The strategy I chose for saving the data tends to cause the XML data to be quite large in comparison but it also makes it a bit easier to manipulate by hand. Effectively the Node created will have an attribute specifying the Rank of the Array (the number of dimensions) as well as an attribute specifying the dimension bounds, as a comma-delimited string attribute. The actual Element data is saved within nested elements that have an attribute that specify the indices of the element, and the actual contents of that node will be the result of saving the actual element type parameter to a XElement, which means that any type supported by the library’s “SaveElement” method will work, which effectively means that it automatically supports arrays of arrays such as float[][] or float[,][] and so on. Interestingly the part I found most difficult was in traversing all the array elements. I ended up using an approach that effectively treats each dimension as a place value and increments through all of them one by one via a “carry-bit”, and then when all bounds are the upper bound, it has completed.
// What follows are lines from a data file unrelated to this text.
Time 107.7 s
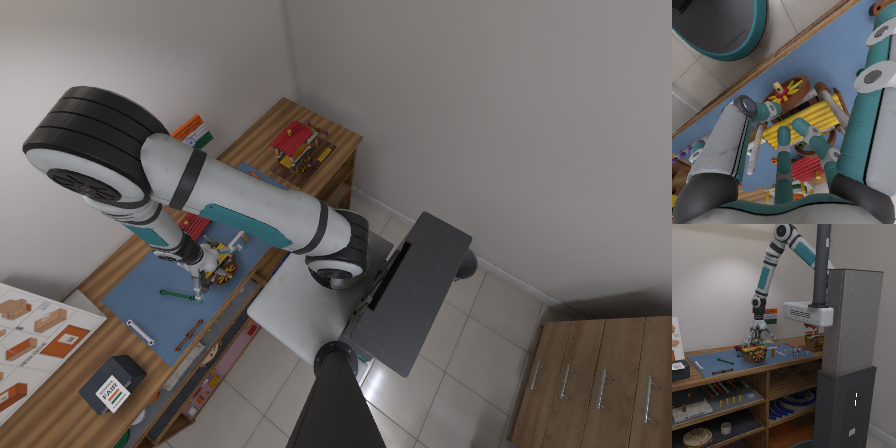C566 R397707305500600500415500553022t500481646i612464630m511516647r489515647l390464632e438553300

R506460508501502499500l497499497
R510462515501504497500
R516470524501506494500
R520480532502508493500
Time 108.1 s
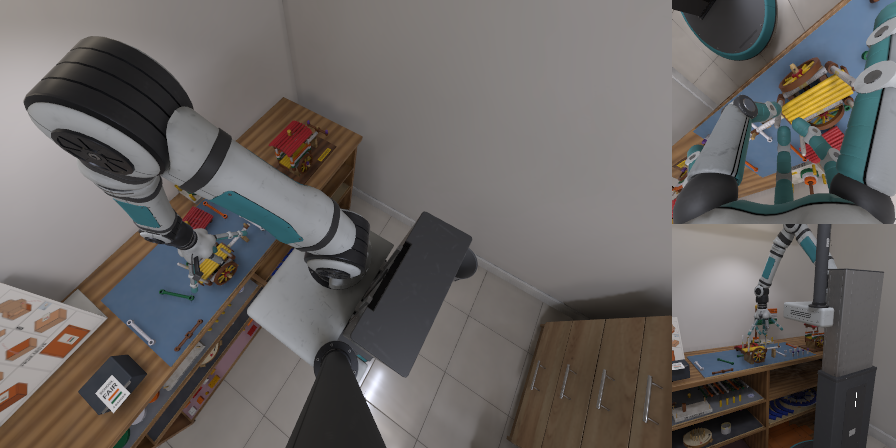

For any save, we obviously want to be able to read it back in. In this instance I took the approach of having it return a System.Array, with the idea that the calling code ought to know what the actual type of the array is to cast it appropriately. It does however accept a Type Parameter which specifies the actual element type of the Array, as this is useful for the task of constructing the array. This data could feasibly have been stored as part of the metadata of the actual Array container XELement along with dimensions and upper bound, but it seems, again, reasonable to expect that the calling code will have some idea what the appropriate data type is.

Both of these methods currently lack any sophisticated Error handling or Exception throwing as one would more reasonably expect from a library; for example, trying to read an int saved to an XElement and read that XElement via ReadArray would indubitably throw an Exception related to missing Attributes. Such mismatched data most likely should result in a strongly-typed Exception such as a “MismatchedElementDataException” that can be traced to the library itself.

The most interesting endeavour is the usage of Reflection. Though it is a bit goofy to use sometimes it really does allow for powerful constructs to be used, and I particularly find it powerful when dealing with Generic types, as one can construct Generic method definitions or even Generic Class types with the appropriate information and then return data fluently to callers. In this instance it is primarily used to construct a generic method reference to the SaveElement with T being the type of the elements in the input array.

Again, the main goal of this library is to effectively serve as a reasonable alternative to the existing Serialization framework. I am using BASeBlock as a testbed for experimentation currently, but the goal is to provide a safe and less “black-box” alternative to the built-in IFormatter and BinaryFormatter serialization features of .NET and provide XML capabilities through a similar approach, as I found the class-design constraints of using the existing XML Serialization to be limiting.